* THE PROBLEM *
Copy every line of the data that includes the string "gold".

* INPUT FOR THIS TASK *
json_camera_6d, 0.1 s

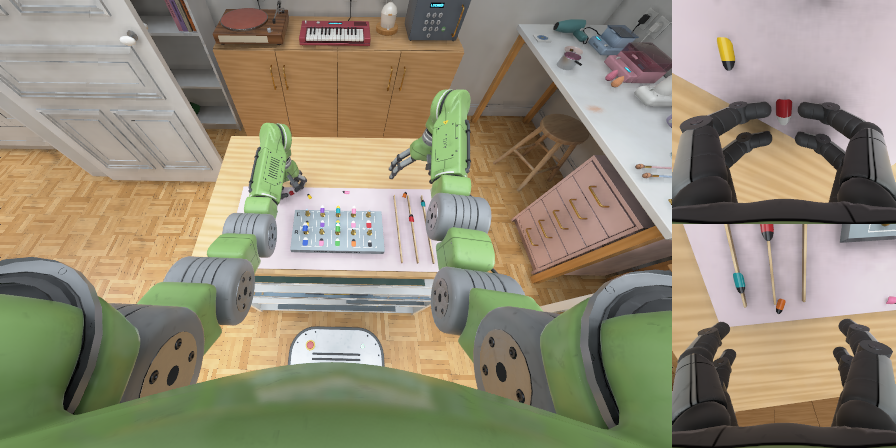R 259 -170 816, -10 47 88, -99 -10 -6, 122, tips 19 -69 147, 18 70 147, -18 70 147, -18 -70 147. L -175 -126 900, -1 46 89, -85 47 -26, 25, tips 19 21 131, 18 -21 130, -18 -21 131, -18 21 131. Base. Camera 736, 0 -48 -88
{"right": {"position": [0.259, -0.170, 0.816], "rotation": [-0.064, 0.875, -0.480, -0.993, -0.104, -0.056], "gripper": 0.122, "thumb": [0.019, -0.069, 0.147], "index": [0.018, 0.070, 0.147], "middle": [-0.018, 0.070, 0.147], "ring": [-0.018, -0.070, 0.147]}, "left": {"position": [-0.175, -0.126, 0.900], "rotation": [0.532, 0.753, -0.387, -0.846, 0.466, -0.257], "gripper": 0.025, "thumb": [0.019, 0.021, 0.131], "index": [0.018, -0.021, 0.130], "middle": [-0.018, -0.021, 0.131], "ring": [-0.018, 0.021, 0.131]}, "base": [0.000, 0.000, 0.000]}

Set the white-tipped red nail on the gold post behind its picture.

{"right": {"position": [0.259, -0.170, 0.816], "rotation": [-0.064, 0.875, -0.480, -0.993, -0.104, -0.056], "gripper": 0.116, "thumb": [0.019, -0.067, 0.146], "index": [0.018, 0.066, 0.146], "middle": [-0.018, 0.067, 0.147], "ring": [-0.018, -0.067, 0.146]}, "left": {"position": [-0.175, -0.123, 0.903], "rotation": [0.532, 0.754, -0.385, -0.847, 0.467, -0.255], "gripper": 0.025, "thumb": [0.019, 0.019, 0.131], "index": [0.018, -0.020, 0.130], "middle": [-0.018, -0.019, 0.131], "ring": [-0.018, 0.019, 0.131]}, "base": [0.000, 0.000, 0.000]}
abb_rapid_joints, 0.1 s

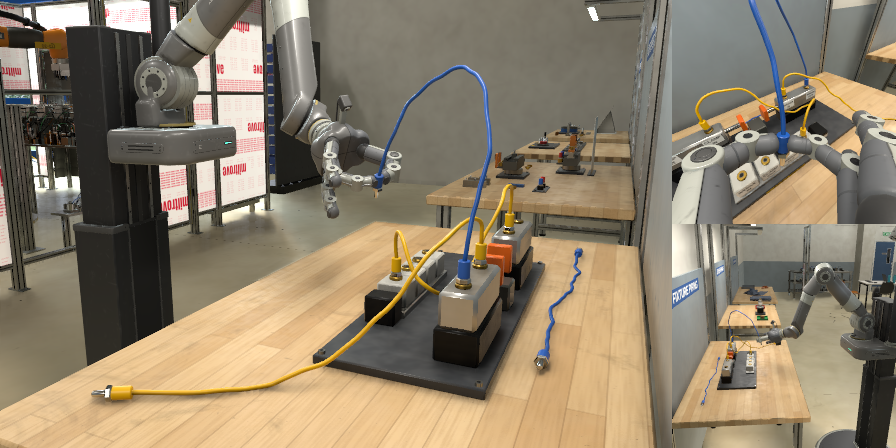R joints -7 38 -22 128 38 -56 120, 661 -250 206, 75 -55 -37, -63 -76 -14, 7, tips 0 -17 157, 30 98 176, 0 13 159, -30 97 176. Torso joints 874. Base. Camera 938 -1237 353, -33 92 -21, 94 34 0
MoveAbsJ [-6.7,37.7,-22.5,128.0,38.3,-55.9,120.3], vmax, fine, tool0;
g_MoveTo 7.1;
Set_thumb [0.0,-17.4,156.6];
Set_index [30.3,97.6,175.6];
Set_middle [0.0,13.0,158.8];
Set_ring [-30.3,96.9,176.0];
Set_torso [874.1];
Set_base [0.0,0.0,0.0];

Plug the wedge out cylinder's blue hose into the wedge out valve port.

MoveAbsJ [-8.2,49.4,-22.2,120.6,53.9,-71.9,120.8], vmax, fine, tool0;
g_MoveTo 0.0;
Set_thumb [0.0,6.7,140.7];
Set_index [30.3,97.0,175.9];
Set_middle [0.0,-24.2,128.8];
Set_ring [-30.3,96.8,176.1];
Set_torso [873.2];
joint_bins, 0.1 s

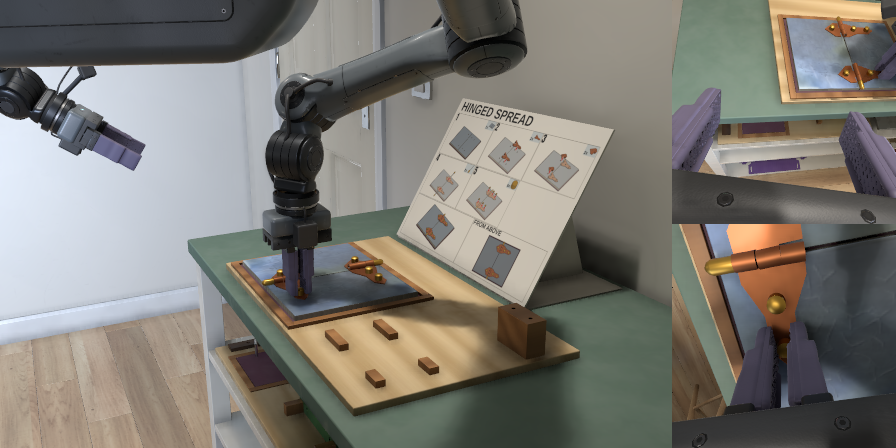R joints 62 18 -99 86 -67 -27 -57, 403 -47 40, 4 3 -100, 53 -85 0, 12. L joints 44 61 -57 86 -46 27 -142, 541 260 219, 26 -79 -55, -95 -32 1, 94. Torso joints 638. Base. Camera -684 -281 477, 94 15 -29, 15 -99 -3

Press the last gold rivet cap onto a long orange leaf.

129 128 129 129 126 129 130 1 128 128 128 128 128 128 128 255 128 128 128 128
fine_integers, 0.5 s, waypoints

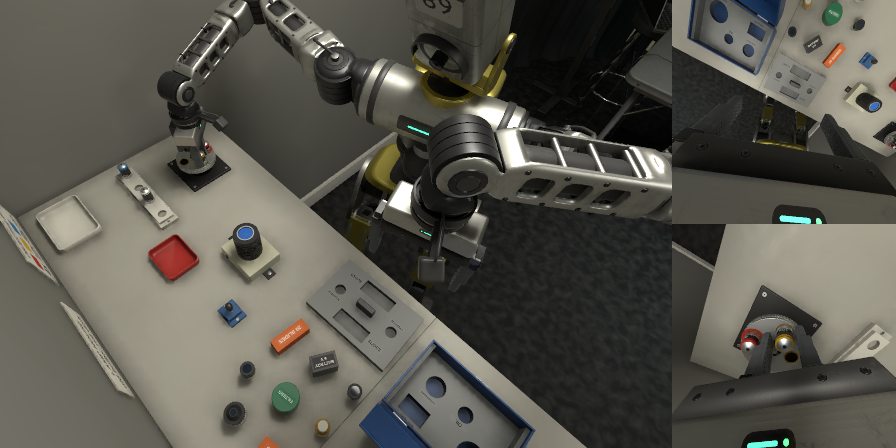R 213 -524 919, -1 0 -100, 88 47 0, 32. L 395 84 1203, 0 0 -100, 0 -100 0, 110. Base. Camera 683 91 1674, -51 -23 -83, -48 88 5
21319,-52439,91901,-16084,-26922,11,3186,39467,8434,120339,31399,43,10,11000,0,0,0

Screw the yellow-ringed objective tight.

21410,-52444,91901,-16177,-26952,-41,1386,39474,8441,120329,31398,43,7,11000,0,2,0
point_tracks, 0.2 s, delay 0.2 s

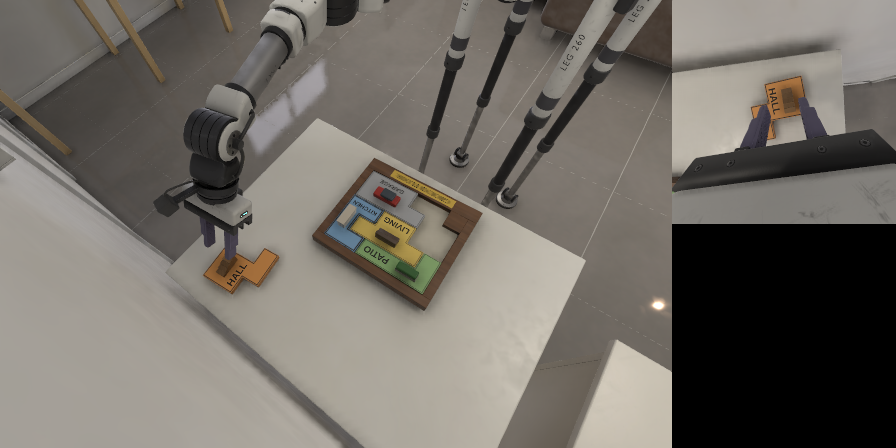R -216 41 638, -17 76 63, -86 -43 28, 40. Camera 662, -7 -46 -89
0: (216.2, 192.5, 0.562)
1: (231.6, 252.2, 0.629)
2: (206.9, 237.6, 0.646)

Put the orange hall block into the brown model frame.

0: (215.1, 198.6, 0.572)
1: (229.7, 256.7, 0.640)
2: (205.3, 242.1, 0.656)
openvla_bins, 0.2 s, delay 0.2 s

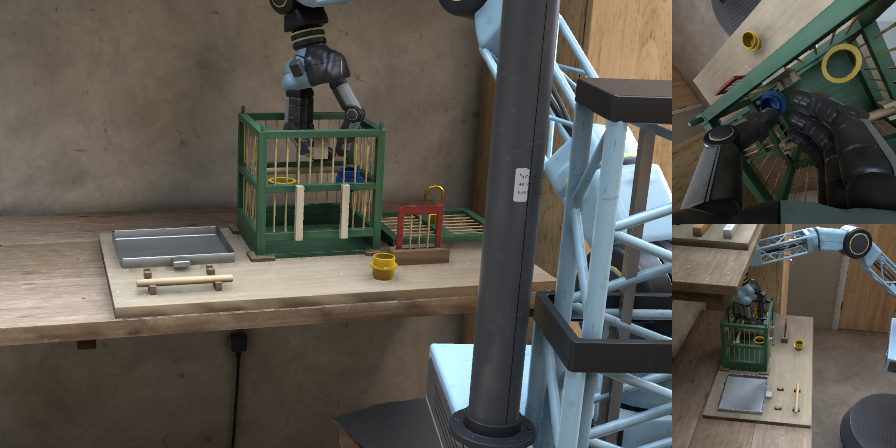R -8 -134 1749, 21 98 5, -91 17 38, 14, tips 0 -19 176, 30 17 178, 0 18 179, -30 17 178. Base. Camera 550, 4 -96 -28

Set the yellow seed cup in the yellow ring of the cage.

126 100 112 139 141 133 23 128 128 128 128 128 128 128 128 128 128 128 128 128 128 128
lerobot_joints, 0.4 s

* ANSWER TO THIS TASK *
Set the white-tipped red nail on the gold post behind its picture.
Press the last gold rivet cap onto a long orange leaf.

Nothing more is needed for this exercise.